Baby was continued on mechanical ventilation and IV fluids and later was started on tube feeds. Baby had recurrent episodes of gastroesophageal reflux (GER). Investigations revealed serum creatine phosphokinase (total) of 150 IU/L, tandem mass pectrometry (TMS) and urine gas chromatography ass pectrometry (GCMS) were normal. Muscle biopsy showed maintained fascicular architecture with variation in fibre size with focal fat infiltration and occasional muscle fiber degeneration. No dystrophic, neurogenic, congenital myopathic, atrophic changes were seen. Gene analysis for SMN1 gene revealed exon 8 deletion. Baby remained ventilated in hospital with multiple extubation failures, and died on day 57 of life.

In SMA, there is homozygous mutation or deletion of the survival motor neuron 1 (SMN1) gene, located in the telomeric region of chromosome 5q13. SMN2, a gene that is similar to SMN1 is located in the centromeric region, determines the severity of illness [6]. Genetic alteration to the SMN1 gene is responsible for a reduction in survival motor neuron (SMN) protein. The SMN2 gene only produces 25% of SMN protein and so does not completely compensate for the absence of SMN1 [6]. The lack of the SMN protein causes degeneration of alpha motor neurons in the ventral horn of the spinal cord.

According to the age of onset and clinical severity SMA is divided into three subtypes (types 1-3). The hallmark of SMA type 1 is severe, progressive muscle weakness and hypotonia and present by 6 months of age, with 95% of patients having signs and symptoms by 3 months [5,6]. Optic atrophy is an unreported association of SMA, with the exception of one case report [5]. Present case had history of product of consanguineous marriage with previous sibling death with similar features, with antenatal ultrasound suggestive of polyhydramnios, with typical presentation of SMA and atypical presentation of extraocular muscle involvement with optic atrophy.

In conclusion, isolated exon 8 deletion of the SMN gene is a rarely reported and unusual mutation of SMA and optic atrophy is an unreported association.

1. Bogari NM, Bogari FR, Rayes HH, Alqassimi NM, Balto HM, Dannoun A, et al.
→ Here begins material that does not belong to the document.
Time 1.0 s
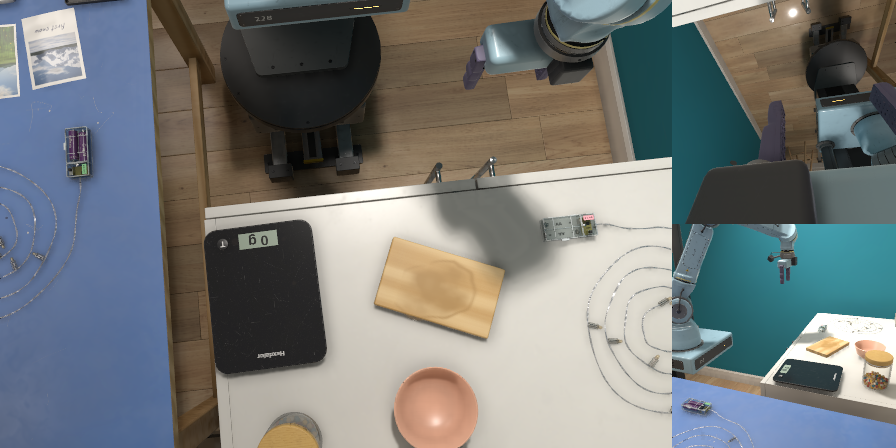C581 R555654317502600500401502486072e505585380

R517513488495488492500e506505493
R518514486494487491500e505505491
Molecular Genetic Diagnosis for a family with type 1 spinal muscular atrophy (SMA) via analysis of the survival motor neuron (SMN) gene. J Rare Dis Diagn Ther. 2015;1:21.

2. Gambardella A, Mazzei R, Toscano A, Annesi G, Pasqua A, Annesi F, et al. Spinal muscular atrophy due to an isolated deletion of exon 8 of the telomeric survival motor neuron gene. Ann Neurol. 1998;5:836-9

3. Pachter BR, Pearson J, Davidowitz J, Reuben R, Boal D, Carr R,　et al. Congenital total external ophthalmoplegia associated with infantile spinal muscular atrophy. Fine structure of extraocular muscle. Invest Ophthalmol. 1976;15:320-4.
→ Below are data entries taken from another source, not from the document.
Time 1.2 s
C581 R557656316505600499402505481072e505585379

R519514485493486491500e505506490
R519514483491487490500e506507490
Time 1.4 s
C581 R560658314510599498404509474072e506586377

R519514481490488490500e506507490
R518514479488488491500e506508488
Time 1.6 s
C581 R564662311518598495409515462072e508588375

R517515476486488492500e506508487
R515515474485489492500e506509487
4. Dubrovsky A, Taratuto AL, Martino R. Distal spinal muscular atrophy and ophthalmoparesis: A case with selec-tive type 2 fiber hypotrophy. Arch Neurol. 1981;38:594-6.　　

5. Maiti D, Bhattacharya M, Yadav S. Isolated exon 8 deletion in type 1 spinal muscular atrophy with bilateral optic atrophy: Unusual genetic mutation leading to unusual manifestation? J Postgraduate Med. 2012,58;4:294-5.

6. Baioni MTC, Ambiel CR. Spinal muscular atrophy: Diagnosis, treatment and future prospects. Jornal de Pediatria. 2010;86:261-9.